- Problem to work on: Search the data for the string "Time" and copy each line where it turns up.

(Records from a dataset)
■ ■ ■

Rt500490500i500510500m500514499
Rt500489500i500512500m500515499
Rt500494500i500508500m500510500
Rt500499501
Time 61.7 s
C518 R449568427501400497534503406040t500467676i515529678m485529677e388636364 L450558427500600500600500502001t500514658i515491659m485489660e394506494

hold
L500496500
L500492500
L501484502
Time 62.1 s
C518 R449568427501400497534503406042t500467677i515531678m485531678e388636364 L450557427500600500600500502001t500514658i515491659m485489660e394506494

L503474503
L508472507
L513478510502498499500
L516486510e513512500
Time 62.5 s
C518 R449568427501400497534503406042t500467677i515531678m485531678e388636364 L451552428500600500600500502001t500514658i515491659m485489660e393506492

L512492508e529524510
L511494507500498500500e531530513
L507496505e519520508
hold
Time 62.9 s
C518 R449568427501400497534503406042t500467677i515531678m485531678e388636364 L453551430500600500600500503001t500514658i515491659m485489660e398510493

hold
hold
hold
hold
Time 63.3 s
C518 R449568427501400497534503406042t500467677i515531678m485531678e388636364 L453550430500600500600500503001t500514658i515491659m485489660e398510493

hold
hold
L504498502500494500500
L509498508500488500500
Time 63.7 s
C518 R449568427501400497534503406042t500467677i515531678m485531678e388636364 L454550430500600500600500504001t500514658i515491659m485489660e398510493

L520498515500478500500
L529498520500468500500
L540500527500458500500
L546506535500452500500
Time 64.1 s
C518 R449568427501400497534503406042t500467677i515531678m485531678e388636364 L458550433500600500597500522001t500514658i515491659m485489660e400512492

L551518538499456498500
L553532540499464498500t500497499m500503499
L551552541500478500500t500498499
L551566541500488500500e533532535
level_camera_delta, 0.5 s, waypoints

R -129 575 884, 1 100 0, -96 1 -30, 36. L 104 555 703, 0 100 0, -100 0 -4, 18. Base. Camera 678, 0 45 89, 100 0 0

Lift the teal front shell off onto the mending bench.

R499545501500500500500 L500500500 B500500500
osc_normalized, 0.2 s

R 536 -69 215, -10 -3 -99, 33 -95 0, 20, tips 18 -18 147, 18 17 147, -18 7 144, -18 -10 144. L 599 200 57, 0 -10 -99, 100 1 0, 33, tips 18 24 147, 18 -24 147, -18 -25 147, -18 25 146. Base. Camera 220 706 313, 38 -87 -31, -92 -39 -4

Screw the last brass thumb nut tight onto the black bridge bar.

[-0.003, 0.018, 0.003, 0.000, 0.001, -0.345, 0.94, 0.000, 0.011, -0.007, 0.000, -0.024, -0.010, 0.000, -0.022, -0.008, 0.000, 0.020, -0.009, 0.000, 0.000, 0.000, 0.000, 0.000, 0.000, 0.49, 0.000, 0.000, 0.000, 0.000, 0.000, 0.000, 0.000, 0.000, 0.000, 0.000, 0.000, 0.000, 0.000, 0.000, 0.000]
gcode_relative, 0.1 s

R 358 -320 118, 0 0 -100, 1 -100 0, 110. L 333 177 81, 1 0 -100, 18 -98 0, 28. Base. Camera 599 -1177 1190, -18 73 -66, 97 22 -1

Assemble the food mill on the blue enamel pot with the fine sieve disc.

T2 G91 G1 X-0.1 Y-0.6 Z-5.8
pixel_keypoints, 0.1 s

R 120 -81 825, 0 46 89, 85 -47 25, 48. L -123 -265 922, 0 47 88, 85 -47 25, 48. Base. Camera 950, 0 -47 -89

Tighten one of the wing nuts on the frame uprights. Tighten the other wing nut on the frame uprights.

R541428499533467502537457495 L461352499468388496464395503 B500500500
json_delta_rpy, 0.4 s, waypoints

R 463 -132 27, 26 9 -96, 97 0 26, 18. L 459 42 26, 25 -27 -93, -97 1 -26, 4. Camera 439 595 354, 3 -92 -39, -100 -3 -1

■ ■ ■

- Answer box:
Time 61.7 s
Time 62.1 s
Time 62.5 s
Time 62.9 s
Time 63.3 s
Time 63.7 s
Time 64.1 s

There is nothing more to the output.